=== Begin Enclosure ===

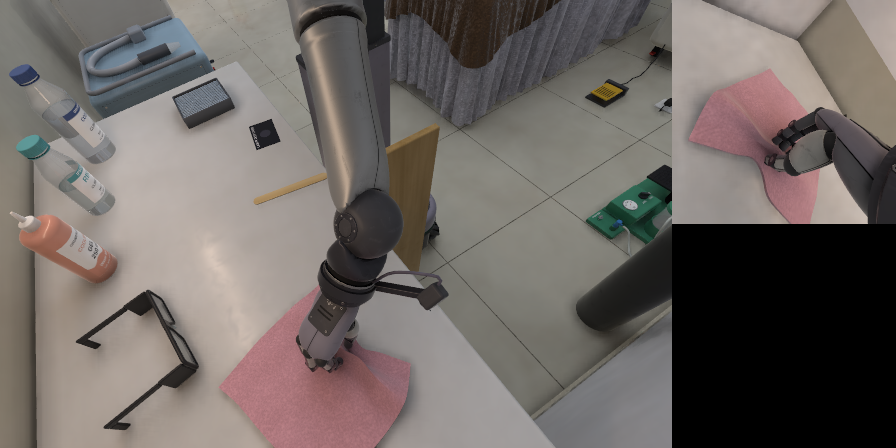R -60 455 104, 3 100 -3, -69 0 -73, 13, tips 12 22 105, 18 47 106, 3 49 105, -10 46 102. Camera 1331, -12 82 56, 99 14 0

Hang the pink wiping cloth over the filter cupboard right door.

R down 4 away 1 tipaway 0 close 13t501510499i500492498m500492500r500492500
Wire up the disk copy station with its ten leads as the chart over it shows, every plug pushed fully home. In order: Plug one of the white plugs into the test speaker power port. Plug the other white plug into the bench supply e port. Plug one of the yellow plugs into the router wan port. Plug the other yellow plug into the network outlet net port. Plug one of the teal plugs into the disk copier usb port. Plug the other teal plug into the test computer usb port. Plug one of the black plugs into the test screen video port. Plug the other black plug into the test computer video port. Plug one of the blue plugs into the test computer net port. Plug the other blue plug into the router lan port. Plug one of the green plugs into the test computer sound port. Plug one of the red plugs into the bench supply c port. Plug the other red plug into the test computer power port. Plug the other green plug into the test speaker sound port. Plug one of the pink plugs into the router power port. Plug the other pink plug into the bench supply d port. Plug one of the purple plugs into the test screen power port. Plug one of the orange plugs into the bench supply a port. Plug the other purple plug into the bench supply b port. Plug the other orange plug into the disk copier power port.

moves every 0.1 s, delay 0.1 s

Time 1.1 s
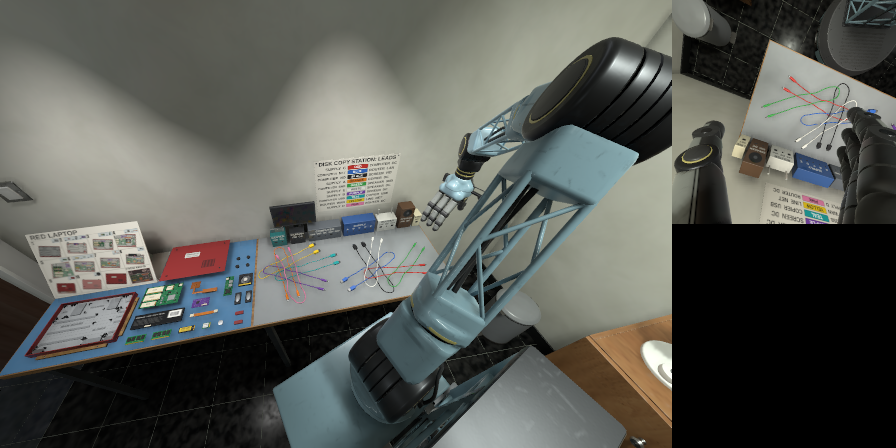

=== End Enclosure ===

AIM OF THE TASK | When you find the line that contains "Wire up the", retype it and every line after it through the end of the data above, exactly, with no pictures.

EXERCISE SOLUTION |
Wire up the disk copy station with its ten leads as the chart over it shows, every plug pushed fully home. In order: Plug one of the white plugs into the test speaker power port. Plug the other white plug into the bench supply e port. Plug one of the yellow plugs into the router wan port. Plug the other yellow plug into the network outlet net port. Plug one of the teal plugs into the disk copier usb port. Plug the other teal plug into the test computer usb port. Plug one of the black plugs into the test screen video port. Plug the other black plug into the test computer video port. Plug one of the blue plugs into the test computer net port. Plug the other blue plug into the router lan port. Plug one of the green plugs into the test computer sound port. Plug one of the red plugs into the bench supply c port. Plug the other red plug into the test computer power port. Plug the other green plug into the test speaker sound port. Plug one of the pink plugs into the router power port. Plug the other pink plug into the bench supply d port. Plug one of the purple plugs into the test screen power port. Plug one of the orange plugs into the bench supply a port. Plug the other purple plug into the bench supply b port. Plug the other orange plug into the disk copier power port.

moves every 0.1 s, delay 0.1 s

Time 1.1 s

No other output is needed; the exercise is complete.